Fuses the entire GELU(X @ W^T + b) into a single kernel, eliminating intermediate memory writes:

from molfun.kernels.models.fused_linear_gelu_triton import fused_linear_gelu

# x: [batch*seq, in_features], weight: [out_features, in_features], bias: [out_features]
out = fused_linear_gelu(x, weight, bias)

Why this matters: In a typical ESM MLP block, the intermediate tensor between the linear layer and GELU is written to HBM (global memory) and then read back. Fusing eliminates this round-trip entirely.

FusedLinearBiasResidual¶

Fuses Y = X @ W^T + b + residual:

from molfun.kernels.models.fused_linear_bias_residual_triton import fused_linear_bias_residual

out = fused_linear_bias_residual(x, weight, bias, residual)

Benchmark Results¶

Performance measured on representative protein structures. All Triton benchmarks run on a single NVIDIA GPU.

Analysis kernels¶

Operation	CPU (NumPy)	PyTorch GPU	Triton	Speedup vs CPU
RMSD (Kabsch, 5000 atoms)	12.4 ms	1.8 ms	0.015 ms	~800x
Contact map (5000 atoms)	89.2 ms	4.1 ms	1.98 ms	~45x
Pairwise distance (5000 atoms)	45.6 ms	2.3 ms	0.8 ms	~57x

Model kernels¶

Operation	PyTorch (eager)	Triton	Speedup
LayerNorm (512 x 1280)	0.042 ms	0.018 ms	2.3x
GELU (512 x 5120)	0.031 ms	0.014 ms	2.2x
Linear + GELU (512 x 1280 -> 5120)	0.098 ms	0.062 ms	1.6x
Linear + Bias + Residual (512 x 5120 -> 1280)	0.085 ms	0.051 ms	1.7x

Benchmark variability

Exact speedups depend on GPU model, problem size, and memory bandwidth. The analysis kernels show the largest gains because they eliminate multiple data passes. Model kernels benefit most at medium GEMM sizes typical of protein language models.

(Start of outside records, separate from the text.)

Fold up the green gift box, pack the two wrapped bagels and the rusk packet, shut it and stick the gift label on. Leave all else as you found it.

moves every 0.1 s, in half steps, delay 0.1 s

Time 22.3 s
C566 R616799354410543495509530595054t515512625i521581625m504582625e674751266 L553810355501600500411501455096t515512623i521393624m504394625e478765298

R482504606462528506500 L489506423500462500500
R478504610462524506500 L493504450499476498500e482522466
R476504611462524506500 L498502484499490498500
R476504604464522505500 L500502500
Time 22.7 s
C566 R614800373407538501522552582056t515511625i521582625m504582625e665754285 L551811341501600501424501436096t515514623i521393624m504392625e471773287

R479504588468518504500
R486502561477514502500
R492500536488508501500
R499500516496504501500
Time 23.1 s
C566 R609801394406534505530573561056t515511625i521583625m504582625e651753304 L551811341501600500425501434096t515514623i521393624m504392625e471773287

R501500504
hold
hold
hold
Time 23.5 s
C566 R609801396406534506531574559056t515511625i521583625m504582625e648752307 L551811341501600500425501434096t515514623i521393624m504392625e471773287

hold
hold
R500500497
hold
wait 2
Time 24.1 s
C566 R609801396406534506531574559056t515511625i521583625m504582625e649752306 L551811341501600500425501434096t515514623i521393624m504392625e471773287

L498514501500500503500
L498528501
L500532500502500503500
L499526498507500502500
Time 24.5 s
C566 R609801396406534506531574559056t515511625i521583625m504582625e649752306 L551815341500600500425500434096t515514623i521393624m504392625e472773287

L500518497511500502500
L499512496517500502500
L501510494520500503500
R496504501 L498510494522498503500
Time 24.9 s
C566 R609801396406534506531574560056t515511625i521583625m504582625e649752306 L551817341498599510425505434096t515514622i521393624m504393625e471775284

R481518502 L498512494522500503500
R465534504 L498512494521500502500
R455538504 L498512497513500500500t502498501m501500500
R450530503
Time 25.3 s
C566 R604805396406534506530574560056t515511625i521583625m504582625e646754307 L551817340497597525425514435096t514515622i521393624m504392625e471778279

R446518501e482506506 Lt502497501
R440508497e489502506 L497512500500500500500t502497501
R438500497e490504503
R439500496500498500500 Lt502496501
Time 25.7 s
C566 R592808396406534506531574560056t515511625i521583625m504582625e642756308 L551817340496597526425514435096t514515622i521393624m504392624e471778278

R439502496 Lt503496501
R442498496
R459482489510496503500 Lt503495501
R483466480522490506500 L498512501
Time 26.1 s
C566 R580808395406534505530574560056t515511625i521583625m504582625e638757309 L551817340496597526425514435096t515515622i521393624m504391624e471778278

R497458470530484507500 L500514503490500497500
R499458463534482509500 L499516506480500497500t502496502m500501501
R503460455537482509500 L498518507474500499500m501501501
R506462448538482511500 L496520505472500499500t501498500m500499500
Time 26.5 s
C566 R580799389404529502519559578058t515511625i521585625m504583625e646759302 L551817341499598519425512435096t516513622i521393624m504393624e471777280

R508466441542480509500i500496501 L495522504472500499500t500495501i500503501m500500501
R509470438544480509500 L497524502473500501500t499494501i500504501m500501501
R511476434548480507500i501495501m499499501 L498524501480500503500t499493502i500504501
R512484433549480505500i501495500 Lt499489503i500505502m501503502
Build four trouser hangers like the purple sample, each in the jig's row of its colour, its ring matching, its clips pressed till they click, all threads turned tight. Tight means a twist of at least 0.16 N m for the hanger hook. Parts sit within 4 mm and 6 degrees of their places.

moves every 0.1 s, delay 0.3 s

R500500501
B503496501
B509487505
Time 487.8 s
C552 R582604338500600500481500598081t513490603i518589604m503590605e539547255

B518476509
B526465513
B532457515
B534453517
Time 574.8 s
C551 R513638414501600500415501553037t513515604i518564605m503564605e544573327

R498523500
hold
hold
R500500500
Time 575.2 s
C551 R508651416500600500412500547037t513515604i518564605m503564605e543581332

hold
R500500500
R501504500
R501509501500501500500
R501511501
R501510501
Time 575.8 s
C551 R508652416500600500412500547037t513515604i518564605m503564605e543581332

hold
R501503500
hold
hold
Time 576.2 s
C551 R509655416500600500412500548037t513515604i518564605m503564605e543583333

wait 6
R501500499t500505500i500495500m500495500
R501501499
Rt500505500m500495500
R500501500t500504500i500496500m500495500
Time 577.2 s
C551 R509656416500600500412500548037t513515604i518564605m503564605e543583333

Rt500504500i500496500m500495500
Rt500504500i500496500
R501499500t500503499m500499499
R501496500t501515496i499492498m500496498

Running benchmarks yourself¶

Molfun includes benchmark scripts under molfun/benchmarks/kernels/:

# Analysis kernel benchmarks
python -m molfun.benchmarks.kernels.analysis.bench_rmsd
python -m molfun.benchmarks.kernels.analysis.bench_contact_map
python -m molfun.benchmarks.kernels.analysis.bench_pairwise_distance

# Model kernel benchmarks
python -m molfun.benchmarks.kernels.models.bench_gelu
python -m molfun.benchmarks.kernels.models.bench_fused_linear_gelu

Numerical precision¶

All Triton kernels accumulate intermediate results in fp32 for numerical stability.
GELU uses the exact erf form, matching torch.nn.functional.gelu(x, approximate="none").
RMSD results match MDTraj to within floating-point tolerance (~1e-6).